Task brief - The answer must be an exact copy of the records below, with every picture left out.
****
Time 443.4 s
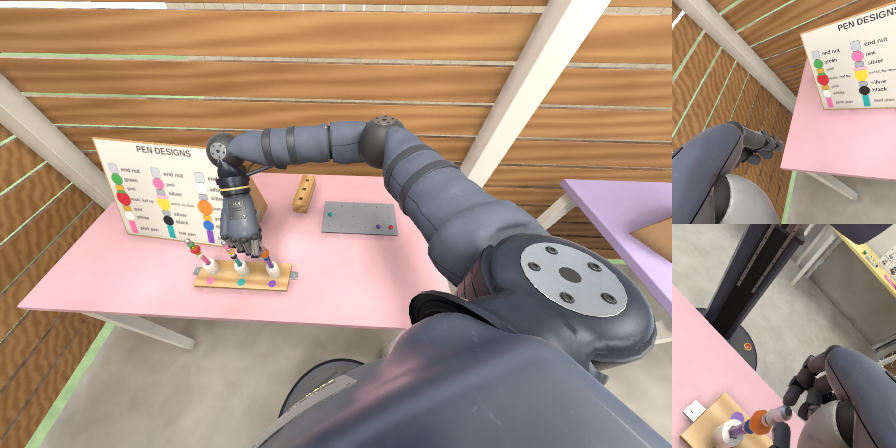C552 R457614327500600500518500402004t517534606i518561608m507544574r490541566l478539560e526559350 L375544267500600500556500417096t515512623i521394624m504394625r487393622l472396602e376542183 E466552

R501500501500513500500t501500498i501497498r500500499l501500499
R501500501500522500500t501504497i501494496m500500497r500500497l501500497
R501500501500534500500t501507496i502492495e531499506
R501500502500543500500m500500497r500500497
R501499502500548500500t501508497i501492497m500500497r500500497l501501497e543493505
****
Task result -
Time 443.4 s
C552 R457614327500600500518500402004t517534606i518561608m507544574r490541566l478539560e526559350 L375544267500600500556500417096t515512623i521394624m504394625r487393622l472396602e376542183 E466552

R501500501500513500500t501500498i501497498r500500499l501500499
R501500501500522500500t501504497i501494496m500500497r500500497l501500497
R501500501500534500500t501507496i502492495e531499506
R501500502500543500500m500500497r500500497
R501499502500548500500t501508497i501492497m500500497r500500497l501501497e543493505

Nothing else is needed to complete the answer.